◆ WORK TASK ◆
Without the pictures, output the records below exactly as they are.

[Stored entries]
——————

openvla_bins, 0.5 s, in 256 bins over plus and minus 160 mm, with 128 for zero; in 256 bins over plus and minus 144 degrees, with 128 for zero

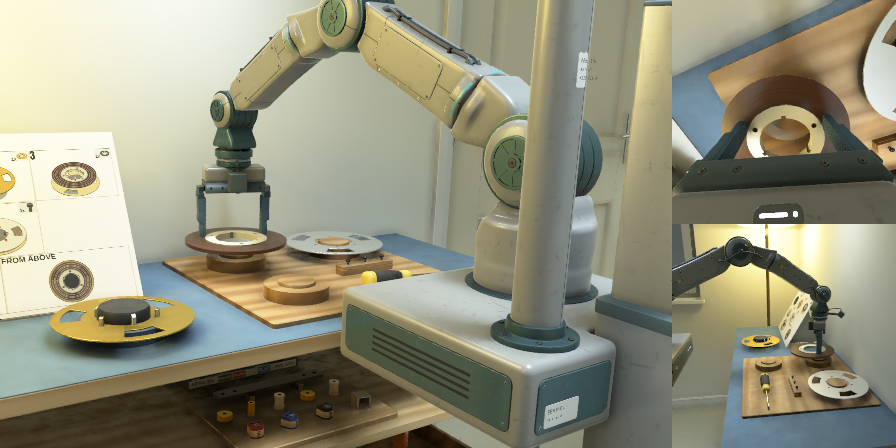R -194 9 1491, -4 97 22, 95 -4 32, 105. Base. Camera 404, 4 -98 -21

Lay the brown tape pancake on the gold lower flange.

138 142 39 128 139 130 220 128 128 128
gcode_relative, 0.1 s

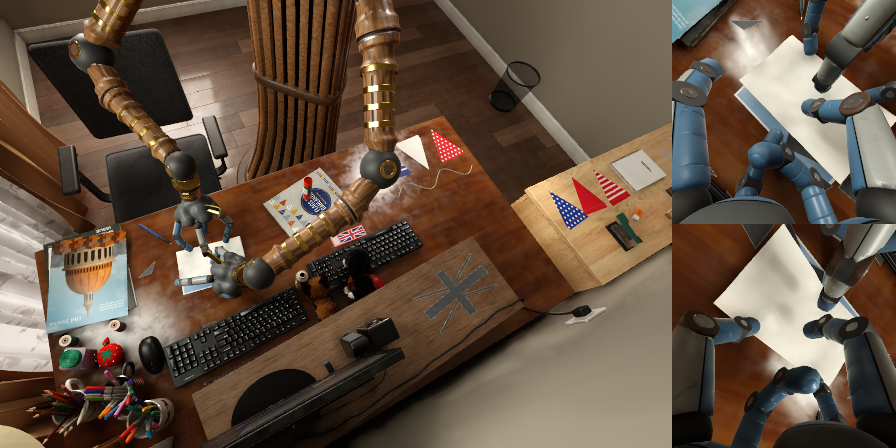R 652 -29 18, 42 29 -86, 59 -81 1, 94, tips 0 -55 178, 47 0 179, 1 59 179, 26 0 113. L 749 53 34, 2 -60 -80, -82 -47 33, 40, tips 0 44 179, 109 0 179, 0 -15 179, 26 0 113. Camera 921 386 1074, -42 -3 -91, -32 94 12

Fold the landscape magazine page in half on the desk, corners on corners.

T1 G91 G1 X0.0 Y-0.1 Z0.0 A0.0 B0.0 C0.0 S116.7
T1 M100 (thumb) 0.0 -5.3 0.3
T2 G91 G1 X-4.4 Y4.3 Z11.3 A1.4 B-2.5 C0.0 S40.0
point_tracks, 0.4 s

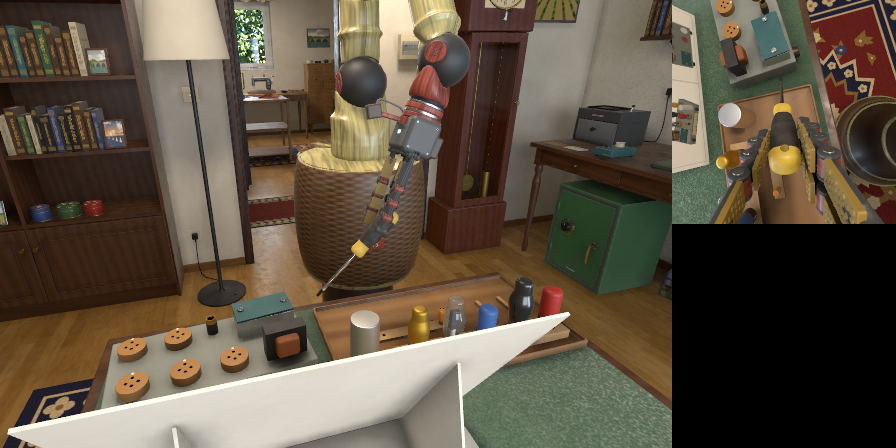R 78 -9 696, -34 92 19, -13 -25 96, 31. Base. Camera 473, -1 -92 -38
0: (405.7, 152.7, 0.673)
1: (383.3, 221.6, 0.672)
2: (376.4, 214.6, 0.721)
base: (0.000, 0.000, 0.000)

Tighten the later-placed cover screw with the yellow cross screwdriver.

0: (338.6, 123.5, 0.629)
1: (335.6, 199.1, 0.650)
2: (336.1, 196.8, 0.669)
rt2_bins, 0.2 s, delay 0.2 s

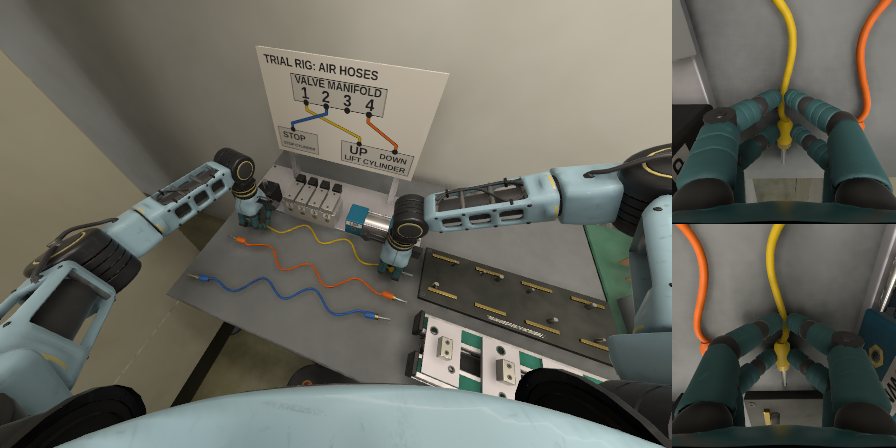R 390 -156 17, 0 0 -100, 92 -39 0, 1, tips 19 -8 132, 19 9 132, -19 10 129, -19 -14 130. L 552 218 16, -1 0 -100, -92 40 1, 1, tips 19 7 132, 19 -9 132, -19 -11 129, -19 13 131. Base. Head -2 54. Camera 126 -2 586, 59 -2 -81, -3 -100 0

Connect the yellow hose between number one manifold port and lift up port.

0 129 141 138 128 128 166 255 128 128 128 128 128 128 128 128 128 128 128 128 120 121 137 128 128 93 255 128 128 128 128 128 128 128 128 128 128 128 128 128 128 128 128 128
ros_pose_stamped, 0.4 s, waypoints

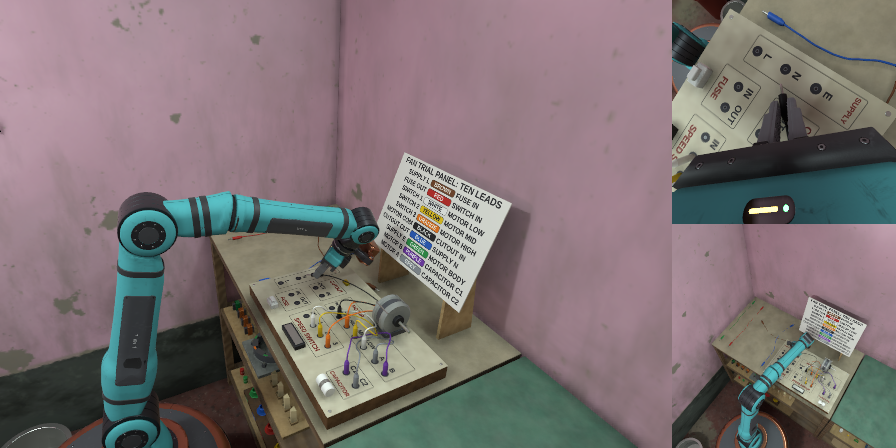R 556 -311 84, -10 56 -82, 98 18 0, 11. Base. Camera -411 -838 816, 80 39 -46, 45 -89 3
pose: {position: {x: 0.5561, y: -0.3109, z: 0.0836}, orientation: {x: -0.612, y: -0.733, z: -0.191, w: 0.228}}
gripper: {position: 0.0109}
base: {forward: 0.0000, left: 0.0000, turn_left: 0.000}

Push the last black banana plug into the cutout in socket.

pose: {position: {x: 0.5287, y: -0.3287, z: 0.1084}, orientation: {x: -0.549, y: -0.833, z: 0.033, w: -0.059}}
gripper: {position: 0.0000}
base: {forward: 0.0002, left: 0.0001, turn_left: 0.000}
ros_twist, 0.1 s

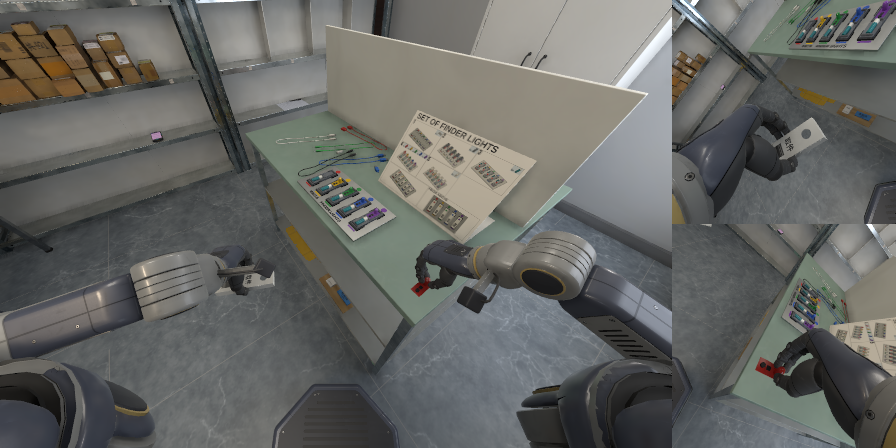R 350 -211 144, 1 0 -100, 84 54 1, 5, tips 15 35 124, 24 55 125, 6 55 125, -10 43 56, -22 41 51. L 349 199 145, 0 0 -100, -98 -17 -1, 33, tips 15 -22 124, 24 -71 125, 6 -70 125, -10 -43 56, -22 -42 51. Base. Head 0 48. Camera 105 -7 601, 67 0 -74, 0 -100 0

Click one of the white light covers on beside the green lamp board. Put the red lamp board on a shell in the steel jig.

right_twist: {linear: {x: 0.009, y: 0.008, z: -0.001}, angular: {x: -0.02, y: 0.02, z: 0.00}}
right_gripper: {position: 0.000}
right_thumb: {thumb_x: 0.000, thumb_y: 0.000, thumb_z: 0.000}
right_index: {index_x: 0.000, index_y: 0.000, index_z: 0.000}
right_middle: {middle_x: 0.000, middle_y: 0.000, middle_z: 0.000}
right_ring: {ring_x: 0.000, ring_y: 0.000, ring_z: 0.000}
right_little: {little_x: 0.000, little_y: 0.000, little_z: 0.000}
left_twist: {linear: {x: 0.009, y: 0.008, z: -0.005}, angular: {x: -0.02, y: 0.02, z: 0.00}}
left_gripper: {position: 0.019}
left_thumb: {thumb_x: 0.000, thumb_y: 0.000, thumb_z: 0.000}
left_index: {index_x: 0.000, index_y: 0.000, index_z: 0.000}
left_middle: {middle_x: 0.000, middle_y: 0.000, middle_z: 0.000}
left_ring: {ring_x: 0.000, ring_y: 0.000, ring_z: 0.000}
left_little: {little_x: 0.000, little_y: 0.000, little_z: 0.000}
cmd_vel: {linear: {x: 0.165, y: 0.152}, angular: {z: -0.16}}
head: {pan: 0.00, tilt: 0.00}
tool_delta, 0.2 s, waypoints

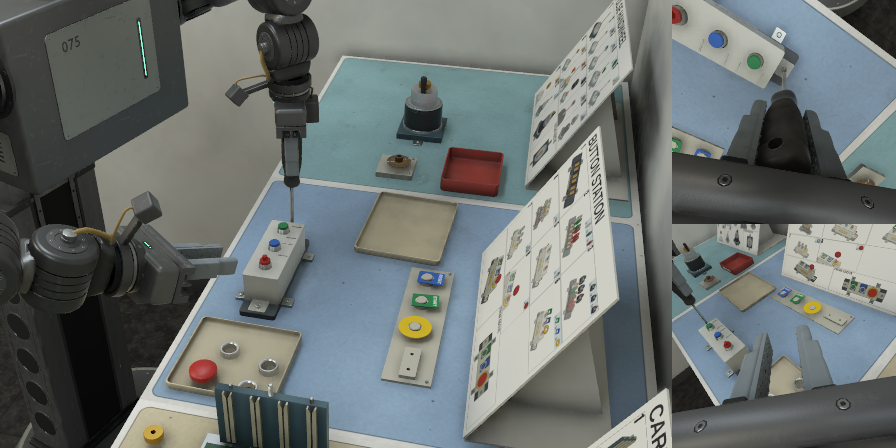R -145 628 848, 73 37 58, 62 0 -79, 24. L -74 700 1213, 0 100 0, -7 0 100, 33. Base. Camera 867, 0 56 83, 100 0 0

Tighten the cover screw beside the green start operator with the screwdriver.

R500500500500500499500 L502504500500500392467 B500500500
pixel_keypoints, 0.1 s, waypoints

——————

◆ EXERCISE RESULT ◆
openvla_bins, 0.5 s, in 256 bins over plus and minus 160 mm, with 128 for zero; in 256 bins over plus and minus 144 degrees, with 128 for zero

R -194 9 1491, -4 97 22, 95 -4 32, 105. Base. Camera 404, 4 -98 -21

Lay the brown tape pancake on the gold lower flange.

138 142 39 128 139 130 220 128 128 128
gcode_relative, 0.1 s

R 652 -29 18, 42 29 -86, 59 -81 1, 94, tips 0 -55 178, 47 0 179, 1 59 179, 26 0 113. L 749 53 34, 2 -60 -80, -82 -47 33, 40, tips 0 44 179, 109 0 179, 0 -15 179, 26 0 113. Camera 921 386 1074, -42 -3 -91, -32 94 12

Fold the landscape magazine page in half on the desk, corners on corners.

T1 G91 G1 X0.0 Y-0.1 Z0.0 A0.0 B0.0 C0.0 S116.7
T1 M100 (thumb) 0.0 -5.3 0.3
T2 G91 G1 X-4.4 Y4.3 Z11.3 A1.4 B-2.5 C0.0 S40.0
point_tracks, 0.4 s

R 78 -9 696, -34 92 19, -13 -25 96, 31. Base. Camera 473, -1 -92 -38
0: (405.7, 152.7, 0.673)
1: (383.3, 221.6, 0.672)
2: (376.4, 214.6, 0.721)
base: (0.000, 0.000, 0.000)

Tighten the later-placed cover screw with the yellow cross screwdriver.

0: (338.6, 123.5, 0.629)
1: (335.6, 199.1, 0.650)
2: (336.1, 196.8, 0.669)
rt2_bins, 0.2 s, delay 0.2 s

R 390 -156 17, 0 0 -100, 92 -39 0, 1, tips 19 -8 132, 19 9 132, -19 10 129, -19 -14 130. L 552 218 16, -1 0 -100, -92 40 1, 1, tips 19 7 132, 19 -9 132, -19 -11 129, -19 13 131. Base. Head -2 54. Camera 126 -2 586, 59 -2 -81, -3 -100 0

Connect the yellow hose between number one manifold port and lift up port.

0 129 141 138 128 128 166 255 128 128 128 128 128 128 128 128 128 128 128 128 120 121 137 128 128 93 255 128 128 128 128 128 128 128 128 128 128 128 128 128 128 128 128 128
ros_pose_stamped, 0.4 s, waypoints

R 556 -311 84, -10 56 -82, 98 18 0, 11. Base. Camera -411 -838 816, 80 39 -46, 45 -89 3
pose: {position: {x: 0.5561, y: -0.3109, z: 0.0836}, orientation: {x: -0.612, y: -0.733, z: -0.191, w: 0.228}}
gripper: {position: 0.0109}
base: {forward: 0.0000, left: 0.0000, turn_left: 0.000}

Push the last black banana plug into the cutout in socket.

pose: {position: {x: 0.5287, y: -0.3287, z: 0.1084}, orientation: {x: -0.549, y: -0.833, z: 0.033, w: -0.059}}
gripper: {position: 0.0000}
base: {forward: 0.0002, left: 0.0001, turn_left: 0.000}
ros_twist, 0.1 s

R 350 -211 144, 1 0 -100, 84 54 1, 5, tips 15 35 124, 24 55 125, 6 55 125, -10 43 56, -22 41 51. L 349 199 145, 0 0 -100, -98 -17 -1, 33, tips 15 -22 124, 24 -71 125, 6 -70 125, -10 -43 56, -22 -42 51. Base. Head 0 48. Camera 105 -7 601, 67 0 -74, 0 -100 0

Click one of the white light covers on beside the green lamp board. Put the red lamp board on a shell in the steel jig.

right_twist: {linear: {x: 0.009, y: 0.008, z: -0.001}, angular: {x: -0.02, y: 0.02, z: 0.00}}
right_gripper: {position: 0.000}
right_thumb: {thumb_x: 0.000, thumb_y: 0.000, thumb_z: 0.000}
right_index: {index_x: 0.000, index_y: 0.000, index_z: 0.000}
right_middle: {middle_x: 0.000, middle_y: 0.000, middle_z: 0.000}
right_ring: {ring_x: 0.000, ring_y: 0.000, ring_z: 0.000}
right_little: {little_x: 0.000, little_y: 0.000, little_z: 0.000}
left_twist: {linear: {x: 0.009, y: 0.008, z: -0.005}, angular: {x: -0.02, y: 0.02, z: 0.00}}
left_gripper: {position: 0.019}
left_thumb: {thumb_x: 0.000, thumb_y: 0.000, thumb_z: 0.000}
left_index: {index_x: 0.000, index_y: 0.000, index_z: 0.000}
left_middle: {middle_x: 0.000, middle_y: 0.000, middle_z: 0.000}
left_ring: {ring_x: 0.000, ring_y: 0.000, ring_z: 0.000}
left_little: {little_x: 0.000, little_y: 0.000, little_z: 0.000}
cmd_vel: {linear: {x: 0.165, y: 0.152}, angular: {z: -0.16}}
head: {pan: 0.00, tilt: 0.00}
tool_delta, 0.2 s, waypoints

R -145 628 848, 73 37 58, 62 0 -79, 24. L -74 700 1213, 0 100 0, -7 0 100, 33. Base. Camera 867, 0 56 83, 100 0 0

Tighten the cover screw beside the green start operator with the screwdriver.

R500500500500500499500 L502504500500500392467 B500500500
pixel_keypoints, 0.1 s, waypoints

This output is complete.